Quite so. The law was written to prevent just those abuses, which were, and are, intended to sue every gun, ammunition, and accessory manufacturer out of business, thereby enacting a complete ban of all such goods, a ban in violation of the Second Amendment—and arguably other portions of the Constitution. It was written and passed because anti-liberty/gun fanatics intended, and intend, to use lawfare to obtain what they cannot obtain through the legislative process, or by amending the Constitution. Here are the purposes of the law:
(b) Purposes The purposes of this chapter are as follows:
(1) To prohibit causes of action against manufacturers, distributors, dealers, and importers of firearms or ammunition products, and their trade associations, for the harm solely caused by the criminal or unlawful misuse of firearm products or ammunition products by others when the product functioned as designed and intended.
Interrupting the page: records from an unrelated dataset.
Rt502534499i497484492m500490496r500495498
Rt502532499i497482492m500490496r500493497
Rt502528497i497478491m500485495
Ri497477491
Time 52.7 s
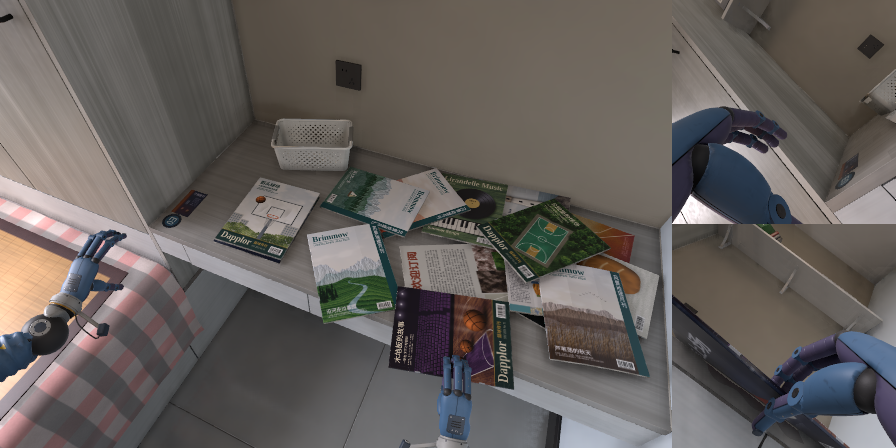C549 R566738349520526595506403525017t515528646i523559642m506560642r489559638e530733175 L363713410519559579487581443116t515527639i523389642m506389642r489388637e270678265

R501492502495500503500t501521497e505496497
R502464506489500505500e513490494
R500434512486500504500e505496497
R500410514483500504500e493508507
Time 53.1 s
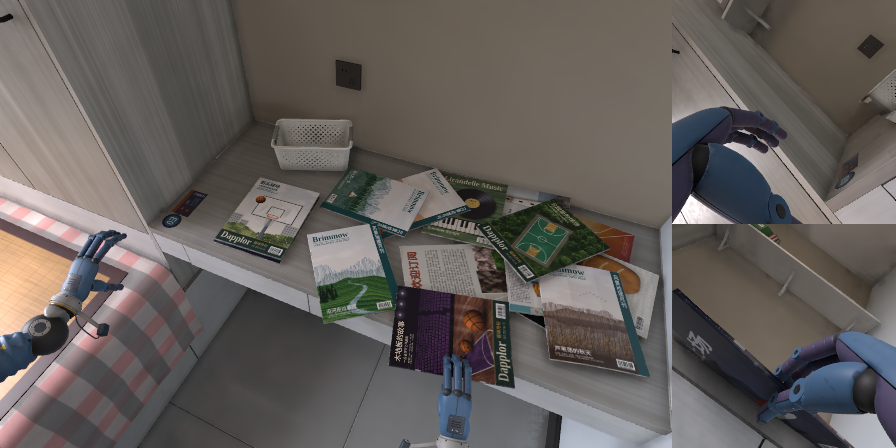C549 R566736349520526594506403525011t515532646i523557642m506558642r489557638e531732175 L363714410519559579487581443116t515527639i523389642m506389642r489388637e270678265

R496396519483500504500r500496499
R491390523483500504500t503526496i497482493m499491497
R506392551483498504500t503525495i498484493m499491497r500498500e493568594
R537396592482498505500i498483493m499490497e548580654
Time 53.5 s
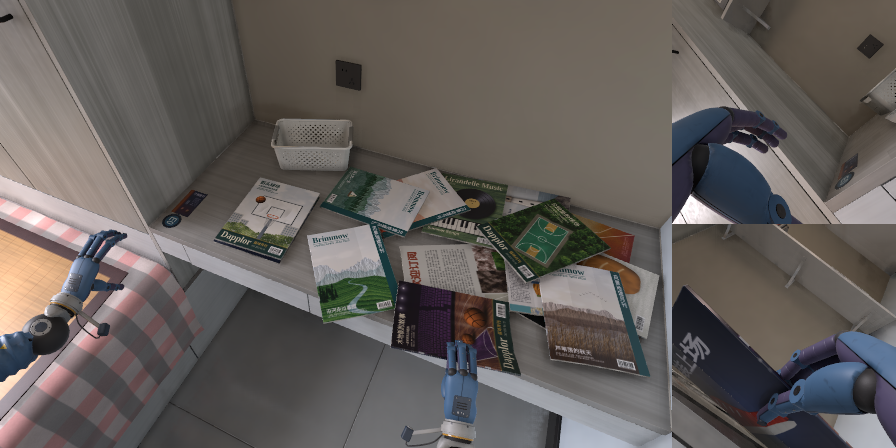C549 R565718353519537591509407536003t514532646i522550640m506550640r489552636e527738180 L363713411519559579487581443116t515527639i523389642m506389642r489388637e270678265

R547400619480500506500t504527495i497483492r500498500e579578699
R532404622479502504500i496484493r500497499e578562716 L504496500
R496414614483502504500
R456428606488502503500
(2) To preserve a citizen’s access to a supply of firearms and ammunition for all lawful purposes, including hunting, self-defense, collecting, and competitive or recreational shooting.
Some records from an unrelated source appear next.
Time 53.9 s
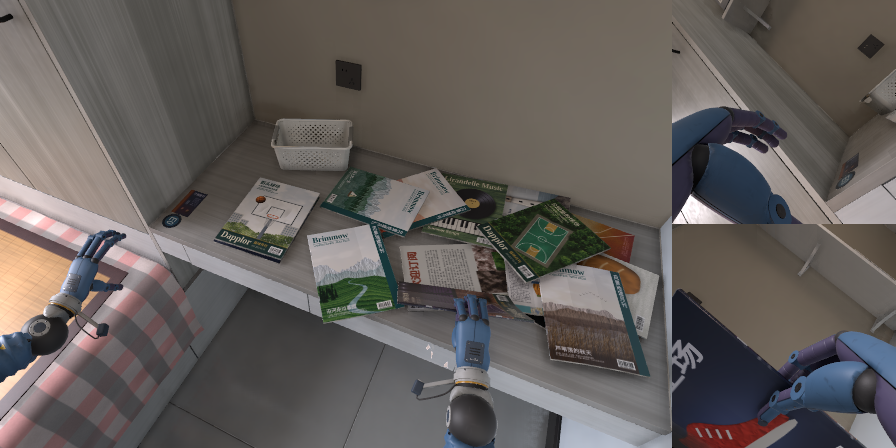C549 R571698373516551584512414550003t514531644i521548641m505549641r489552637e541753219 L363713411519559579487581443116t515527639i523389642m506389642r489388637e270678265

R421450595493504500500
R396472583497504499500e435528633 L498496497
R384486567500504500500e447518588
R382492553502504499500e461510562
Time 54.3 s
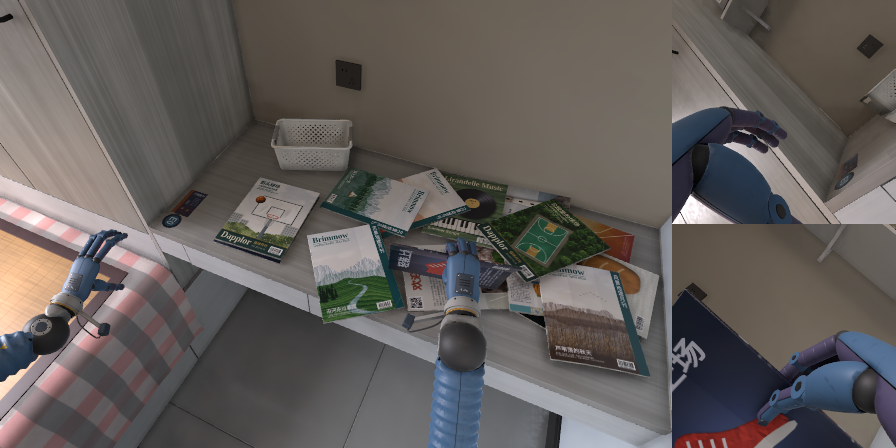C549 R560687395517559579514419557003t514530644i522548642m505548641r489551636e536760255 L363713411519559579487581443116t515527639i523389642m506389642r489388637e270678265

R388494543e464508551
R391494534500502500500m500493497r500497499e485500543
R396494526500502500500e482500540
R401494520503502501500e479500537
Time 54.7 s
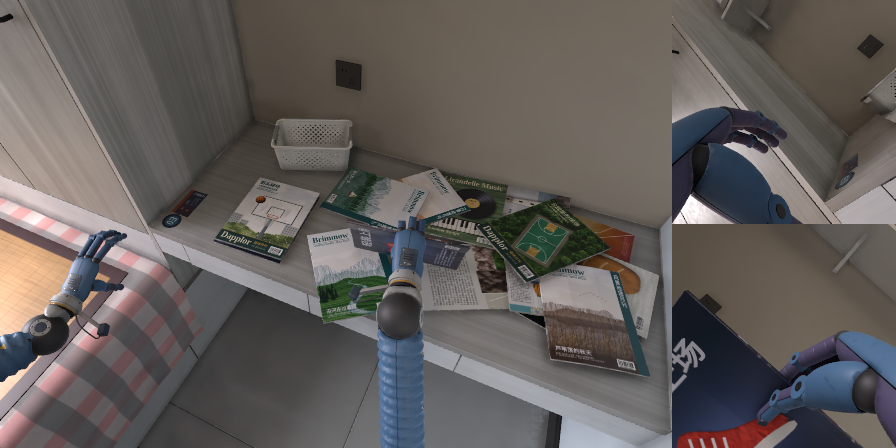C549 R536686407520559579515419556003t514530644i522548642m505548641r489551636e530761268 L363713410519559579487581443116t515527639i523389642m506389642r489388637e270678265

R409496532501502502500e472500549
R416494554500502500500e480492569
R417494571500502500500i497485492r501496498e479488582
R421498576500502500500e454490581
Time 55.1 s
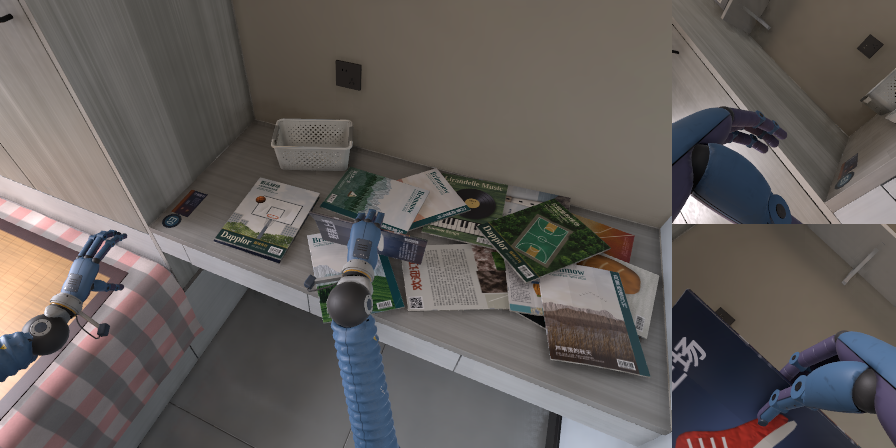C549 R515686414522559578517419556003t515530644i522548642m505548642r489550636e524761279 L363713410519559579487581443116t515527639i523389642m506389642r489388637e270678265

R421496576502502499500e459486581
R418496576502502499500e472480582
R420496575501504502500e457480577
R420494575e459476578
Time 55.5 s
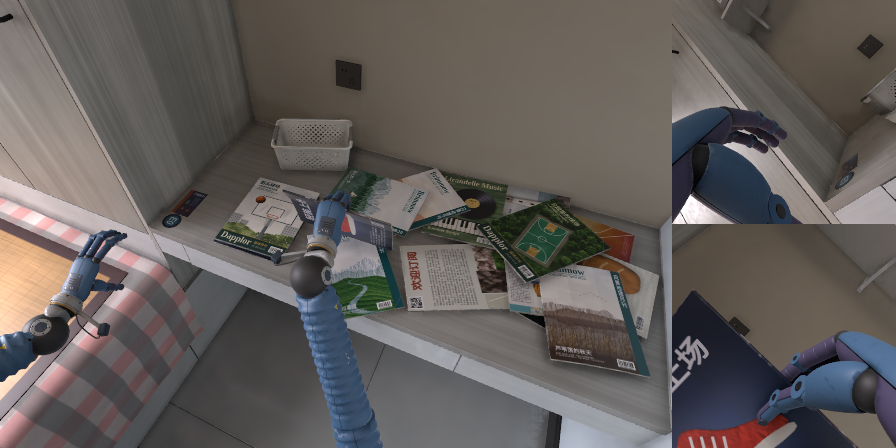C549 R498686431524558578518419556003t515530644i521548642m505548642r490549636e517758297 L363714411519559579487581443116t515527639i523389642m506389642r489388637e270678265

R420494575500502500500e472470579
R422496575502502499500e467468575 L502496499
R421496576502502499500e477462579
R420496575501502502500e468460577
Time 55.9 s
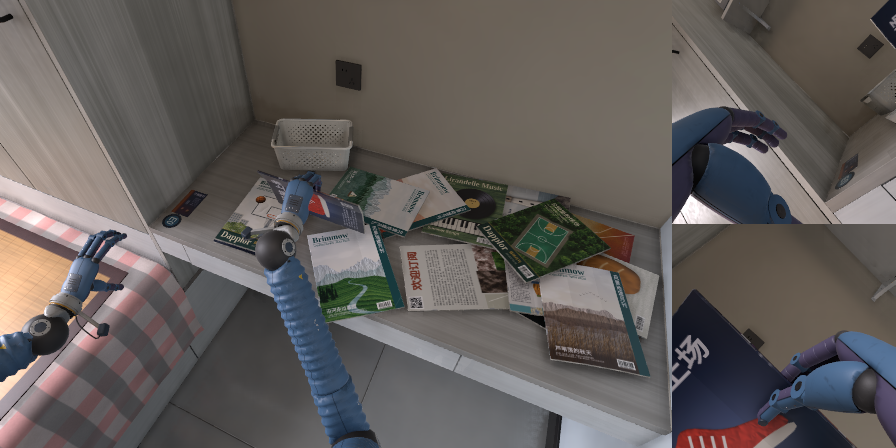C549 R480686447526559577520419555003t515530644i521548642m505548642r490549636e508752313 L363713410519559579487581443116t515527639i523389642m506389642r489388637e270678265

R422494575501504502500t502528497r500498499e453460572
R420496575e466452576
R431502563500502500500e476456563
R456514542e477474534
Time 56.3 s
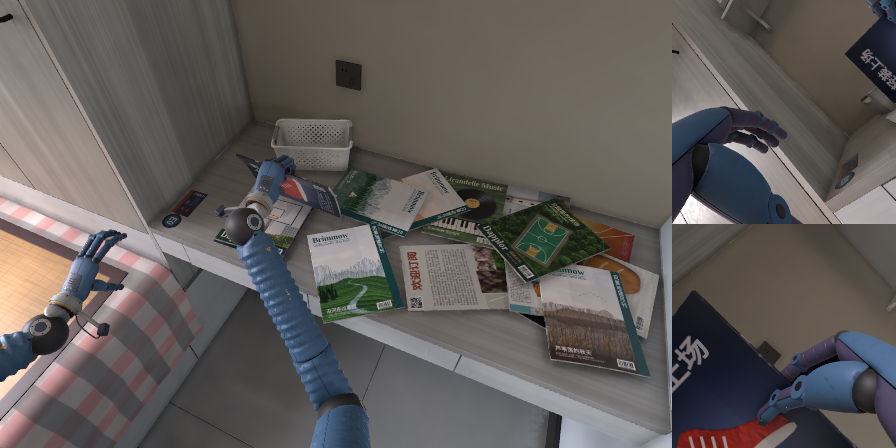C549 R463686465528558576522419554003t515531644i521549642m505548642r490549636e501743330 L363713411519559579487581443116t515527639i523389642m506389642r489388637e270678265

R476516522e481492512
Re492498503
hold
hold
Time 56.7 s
(3) To guarantee a citizen’s rights, privileges, and immunities, as applied to the States, under the Fourteenth Amendment to the United States Constitution, pursuant to section 5 of that Amendment.
(4) To prevent the use of such lawsuits to impose unreasonable burdens on interstate and foreign commerce.
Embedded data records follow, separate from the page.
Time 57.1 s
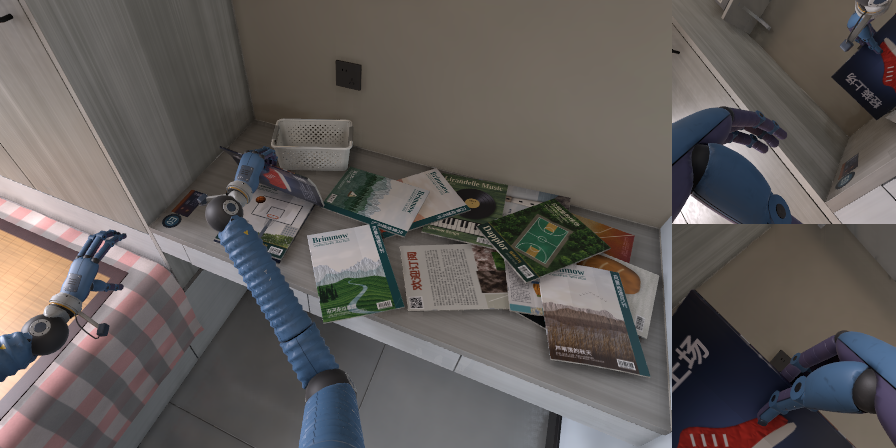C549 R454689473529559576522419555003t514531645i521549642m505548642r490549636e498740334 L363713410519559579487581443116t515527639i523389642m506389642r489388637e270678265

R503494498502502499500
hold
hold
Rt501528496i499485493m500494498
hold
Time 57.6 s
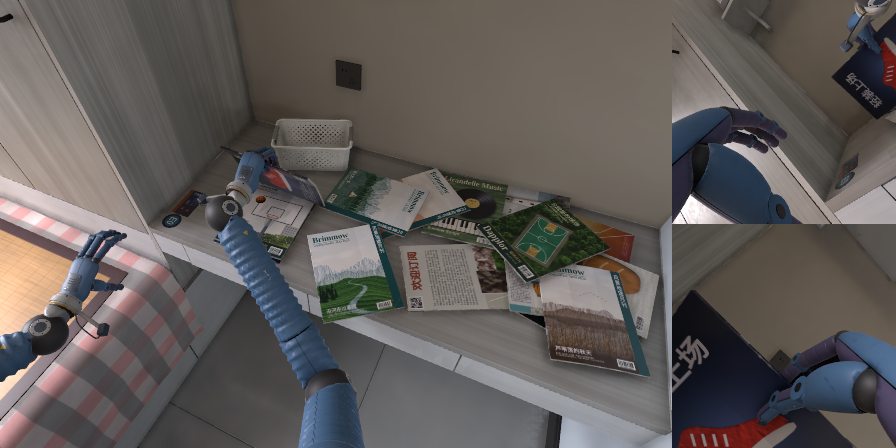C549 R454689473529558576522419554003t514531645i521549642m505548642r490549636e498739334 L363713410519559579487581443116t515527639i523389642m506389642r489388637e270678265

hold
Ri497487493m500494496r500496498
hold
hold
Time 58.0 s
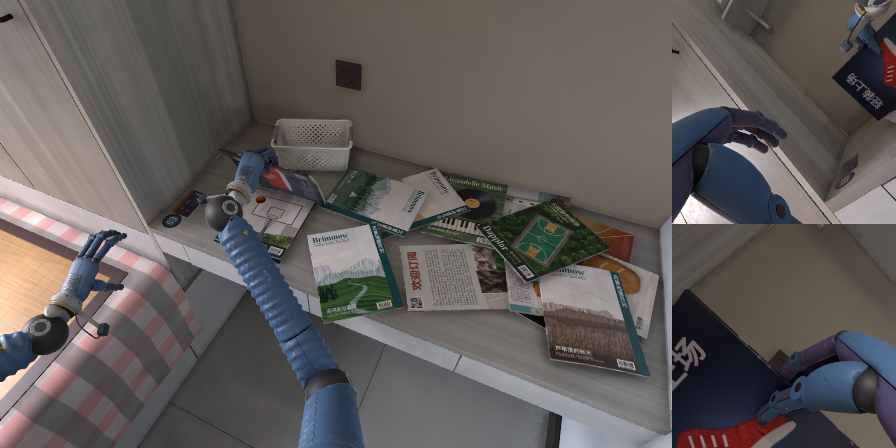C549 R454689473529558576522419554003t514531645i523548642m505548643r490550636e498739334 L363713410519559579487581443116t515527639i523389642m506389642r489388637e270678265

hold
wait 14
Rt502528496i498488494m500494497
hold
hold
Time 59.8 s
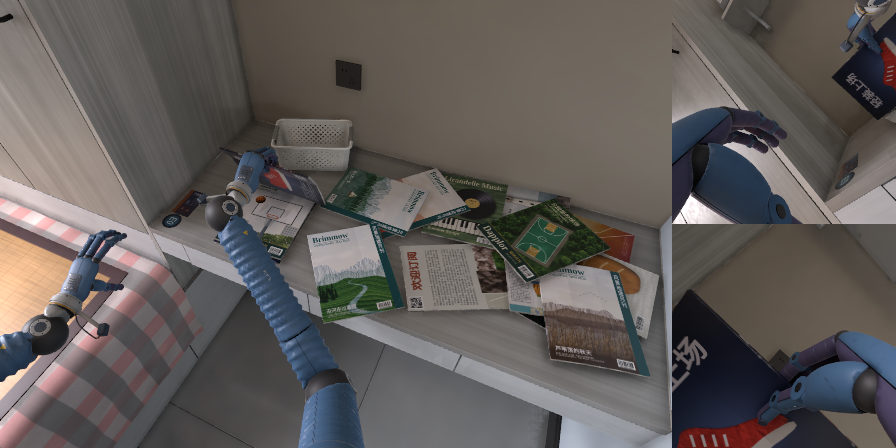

(5) To protect the right, under the First Amendment to the Constitution, of manufacturers, distributors, dealers, and importers of firearms or ammunition products, and trade associations, to speak freely, to assemble peaceably, and to petition the Government for a redress of their grievances.
(6) To preserve and protect the Separation of Powers doctrine and important principles of federalism, State sovereignty and comity between sister States.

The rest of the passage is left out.